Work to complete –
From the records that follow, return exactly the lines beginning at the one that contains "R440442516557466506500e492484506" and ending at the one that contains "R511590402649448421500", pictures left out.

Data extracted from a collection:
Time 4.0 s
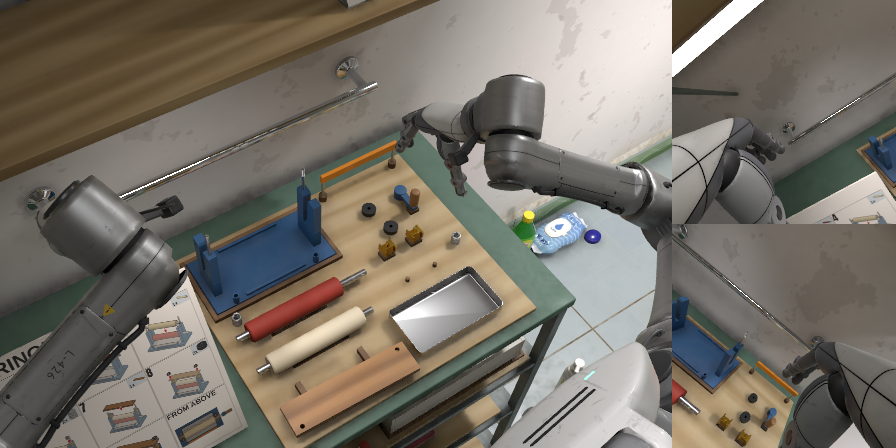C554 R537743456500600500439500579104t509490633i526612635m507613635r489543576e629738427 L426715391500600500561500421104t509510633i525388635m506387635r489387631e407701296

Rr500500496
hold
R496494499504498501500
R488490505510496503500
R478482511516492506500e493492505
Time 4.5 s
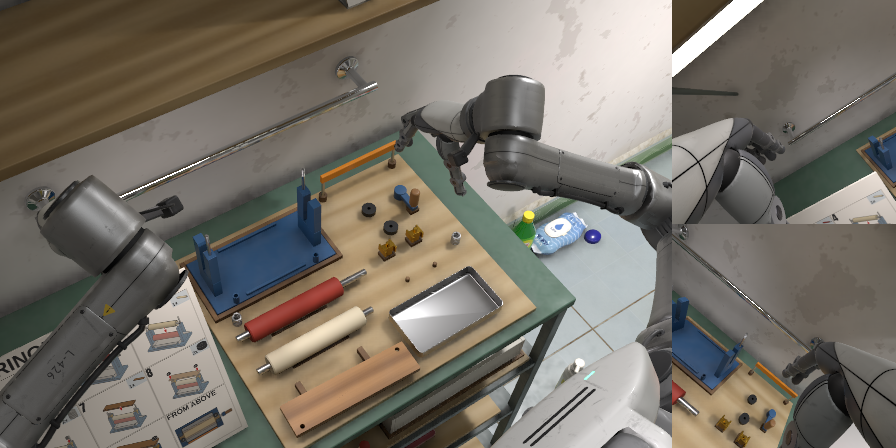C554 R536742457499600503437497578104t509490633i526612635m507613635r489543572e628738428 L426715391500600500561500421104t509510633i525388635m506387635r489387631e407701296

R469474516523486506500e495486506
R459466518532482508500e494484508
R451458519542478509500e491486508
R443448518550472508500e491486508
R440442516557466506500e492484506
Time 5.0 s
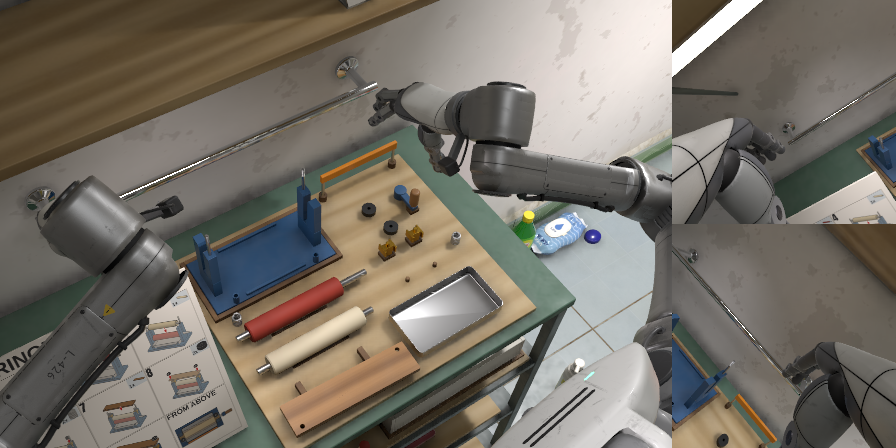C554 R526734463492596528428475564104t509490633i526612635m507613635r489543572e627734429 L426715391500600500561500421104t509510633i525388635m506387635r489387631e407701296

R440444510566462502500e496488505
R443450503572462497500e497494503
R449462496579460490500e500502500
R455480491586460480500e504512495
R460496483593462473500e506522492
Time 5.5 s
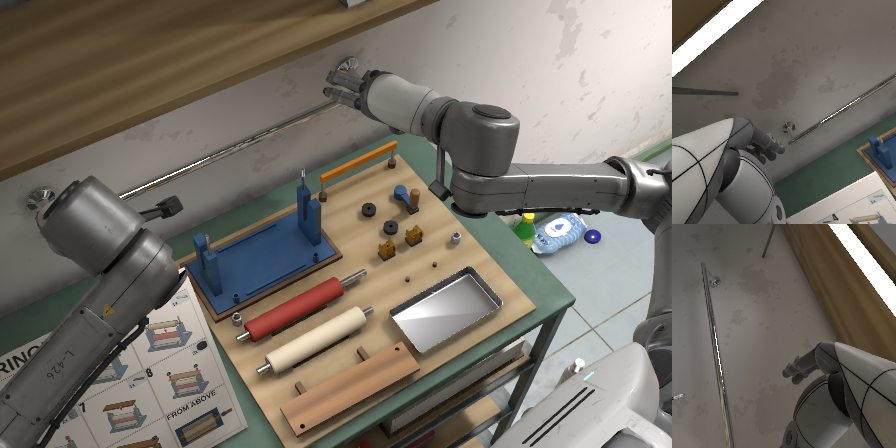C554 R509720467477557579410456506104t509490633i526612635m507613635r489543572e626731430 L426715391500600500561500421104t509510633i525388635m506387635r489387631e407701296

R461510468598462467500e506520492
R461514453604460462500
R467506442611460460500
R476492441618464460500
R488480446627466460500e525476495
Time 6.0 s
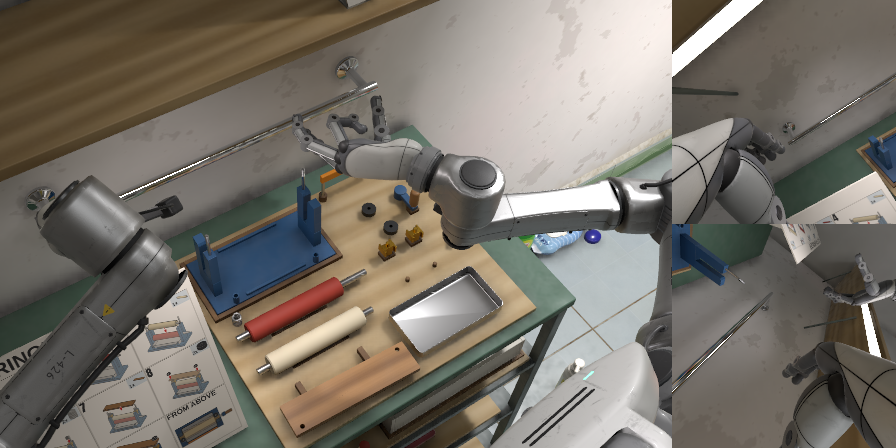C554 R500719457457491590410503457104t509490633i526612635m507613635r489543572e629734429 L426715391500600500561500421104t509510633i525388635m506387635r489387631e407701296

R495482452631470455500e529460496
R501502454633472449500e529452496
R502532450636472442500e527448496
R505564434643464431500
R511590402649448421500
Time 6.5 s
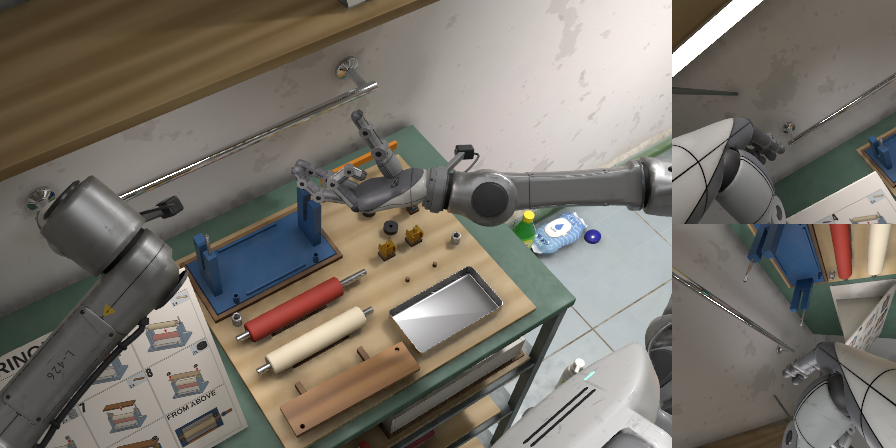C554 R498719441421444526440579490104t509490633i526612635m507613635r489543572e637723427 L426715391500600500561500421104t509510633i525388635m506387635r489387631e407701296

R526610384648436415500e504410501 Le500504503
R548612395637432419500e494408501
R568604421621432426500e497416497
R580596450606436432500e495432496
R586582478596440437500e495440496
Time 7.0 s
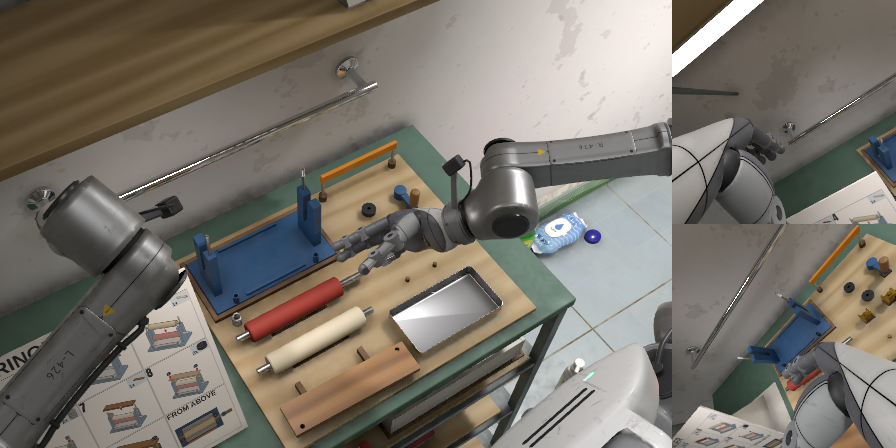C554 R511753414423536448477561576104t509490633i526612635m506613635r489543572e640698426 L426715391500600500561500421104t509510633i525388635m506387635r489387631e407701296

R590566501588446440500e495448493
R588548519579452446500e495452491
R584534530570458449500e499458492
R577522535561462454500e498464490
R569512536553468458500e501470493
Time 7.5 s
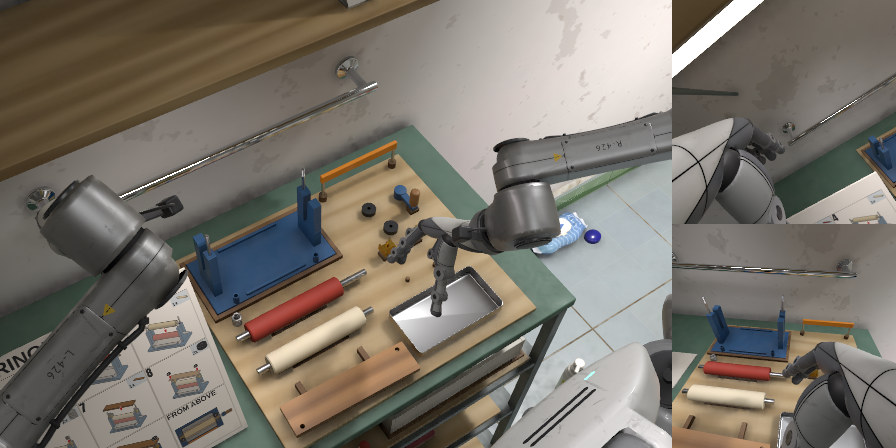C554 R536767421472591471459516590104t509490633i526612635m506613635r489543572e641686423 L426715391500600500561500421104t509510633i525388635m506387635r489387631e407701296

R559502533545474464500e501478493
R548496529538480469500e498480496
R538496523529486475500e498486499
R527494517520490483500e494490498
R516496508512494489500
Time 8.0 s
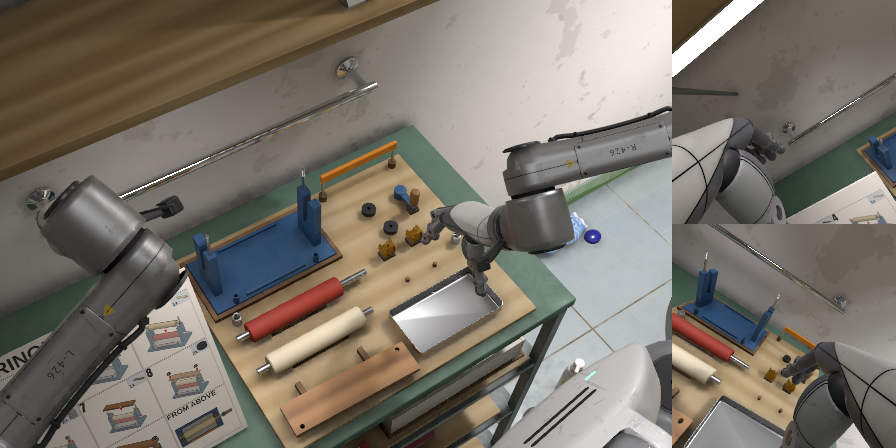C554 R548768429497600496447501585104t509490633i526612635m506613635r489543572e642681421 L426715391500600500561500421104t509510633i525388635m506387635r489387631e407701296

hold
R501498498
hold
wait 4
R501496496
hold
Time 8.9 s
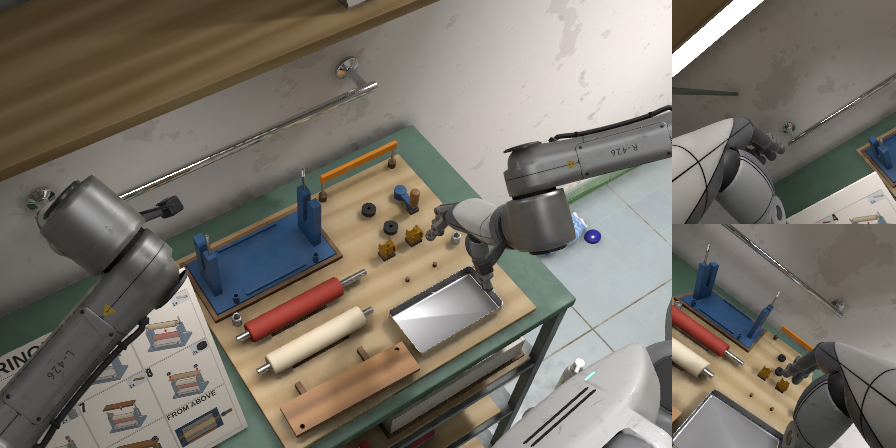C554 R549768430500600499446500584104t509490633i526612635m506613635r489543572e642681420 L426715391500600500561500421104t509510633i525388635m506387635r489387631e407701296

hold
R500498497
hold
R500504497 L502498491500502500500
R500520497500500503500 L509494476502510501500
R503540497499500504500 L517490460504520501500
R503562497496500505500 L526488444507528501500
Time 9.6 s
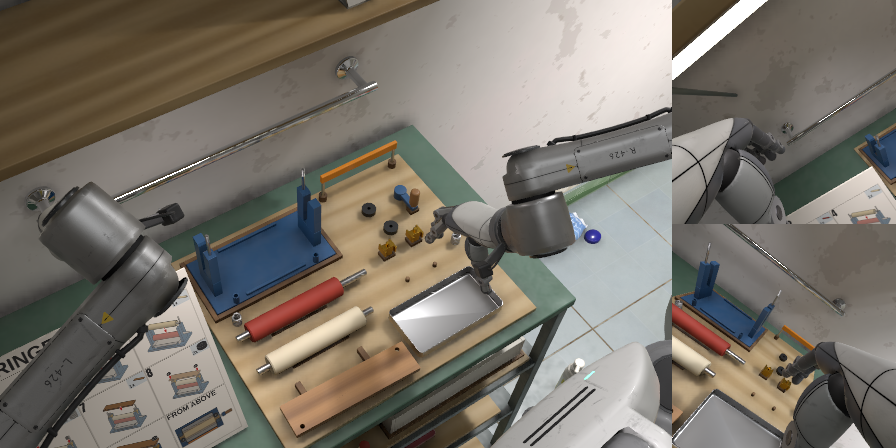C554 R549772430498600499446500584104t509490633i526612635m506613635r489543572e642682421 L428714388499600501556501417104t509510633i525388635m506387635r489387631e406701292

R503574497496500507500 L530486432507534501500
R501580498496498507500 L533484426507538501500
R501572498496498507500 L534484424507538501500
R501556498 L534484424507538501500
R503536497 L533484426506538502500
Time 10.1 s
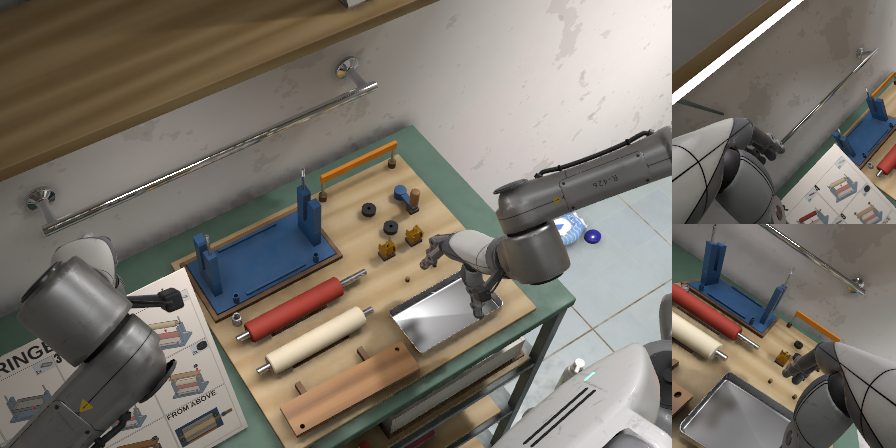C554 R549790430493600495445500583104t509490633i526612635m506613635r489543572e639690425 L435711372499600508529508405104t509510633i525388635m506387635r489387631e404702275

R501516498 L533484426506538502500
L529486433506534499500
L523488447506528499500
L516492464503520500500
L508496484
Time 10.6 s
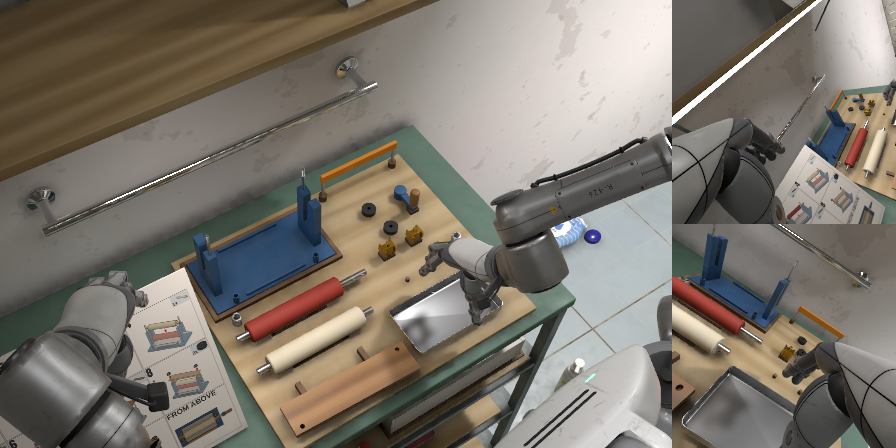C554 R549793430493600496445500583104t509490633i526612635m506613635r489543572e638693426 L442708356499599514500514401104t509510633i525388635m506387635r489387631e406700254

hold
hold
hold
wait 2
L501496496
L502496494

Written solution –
R440442516557466506500e492484506
Time 5.0 s
C554 R526734463492596528428475564104t509490633i526612635m507613635r489543572e627734429 L426715391500600500561500421104t509510633i525388635m506387635r489387631e407701296

R440444510566462502500e496488505
R443450503572462497500e497494503
R449462496579460490500e500502500
R455480491586460480500e504512495
R460496483593462473500e506522492
Time 5.5 s
C554 R509720467477557579410456506104t509490633i526612635m507613635r489543572e626731430 L426715391500600500561500421104t509510633i525388635m506387635r489387631e407701296

R461510468598462467500e506520492
R461514453604460462500
R467506442611460460500
R476492441618464460500
R488480446627466460500e525476495
Time 6.0 s
C554 R500719457457491590410503457104t509490633i526612635m507613635r489543572e629734429 L426715391500600500561500421104t509510633i525388635m506387635r489387631e407701296

R495482452631470455500e529460496
R501502454633472449500e529452496
R502532450636472442500e527448496
R505564434643464431500
R511590402649448421500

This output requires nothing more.